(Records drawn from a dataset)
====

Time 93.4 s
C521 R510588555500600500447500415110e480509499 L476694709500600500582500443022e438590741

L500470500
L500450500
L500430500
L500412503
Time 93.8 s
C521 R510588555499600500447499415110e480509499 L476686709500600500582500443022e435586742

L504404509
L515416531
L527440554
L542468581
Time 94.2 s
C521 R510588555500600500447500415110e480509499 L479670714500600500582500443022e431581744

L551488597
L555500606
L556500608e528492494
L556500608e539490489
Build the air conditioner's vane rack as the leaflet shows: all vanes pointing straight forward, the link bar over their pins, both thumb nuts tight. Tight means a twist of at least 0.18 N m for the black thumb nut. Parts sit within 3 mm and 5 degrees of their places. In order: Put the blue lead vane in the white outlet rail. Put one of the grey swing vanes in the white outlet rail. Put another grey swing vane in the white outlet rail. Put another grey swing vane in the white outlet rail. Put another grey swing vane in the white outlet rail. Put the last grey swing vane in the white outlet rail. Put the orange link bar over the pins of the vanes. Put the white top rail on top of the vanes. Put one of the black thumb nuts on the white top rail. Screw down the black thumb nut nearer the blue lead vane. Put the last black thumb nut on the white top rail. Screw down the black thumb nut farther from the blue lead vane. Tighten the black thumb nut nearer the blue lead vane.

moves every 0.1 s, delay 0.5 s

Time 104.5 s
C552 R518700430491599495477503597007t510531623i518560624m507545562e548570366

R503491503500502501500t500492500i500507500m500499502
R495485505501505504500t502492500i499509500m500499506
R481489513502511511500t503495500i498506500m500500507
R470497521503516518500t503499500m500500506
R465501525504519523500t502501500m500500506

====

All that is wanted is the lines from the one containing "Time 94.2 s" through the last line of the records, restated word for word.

Time 94.2 s
C521 R510588555500600500447500415110e480509499 L479670714500600500582500443022e431581744

L551488597
L555500606
L556500608e528492494
L556500608e539490489
Build the air conditioner's vane rack as the leaflet shows: all vanes pointing straight forward, the link bar over their pins, both thumb nuts tight. Tight means a twist of at least 0.18 N m for the black thumb nut. Parts sit within 3 mm and 5 degrees of their places. In order: Put the blue lead vane in the white outlet rail. Put one of the grey swing vanes in the white outlet rail. Put another grey swing vane in the white outlet rail. Put another grey swing vane in the white outlet rail. Put another grey swing vane in the white outlet rail. Put the last grey swing vane in the white outlet rail. Put the orange link bar over the pins of the vanes. Put the white top rail on top of the vanes. Put one of the black thumb nuts on the white top rail. Screw down the black thumb nut nearer the blue lead vane. Put the last black thumb nut on the white top rail. Screw down the black thumb nut farther from the blue lead vane. Tighten the black thumb nut nearer the blue lead vane.

moves every 0.1 s, delay 0.5 s

Time 104.5 s
C552 R518700430491599495477503597007t510531623i518560624m507545562e548570366

R503491503500502501500t500492500i500507500m500499502
R495485505501505504500t502492500i499509500m500499506
R481489513502511511500t503495500i498506500m500500507
R470497521503516518500t503499500m500500506
R465501525504519523500t502501500m500500506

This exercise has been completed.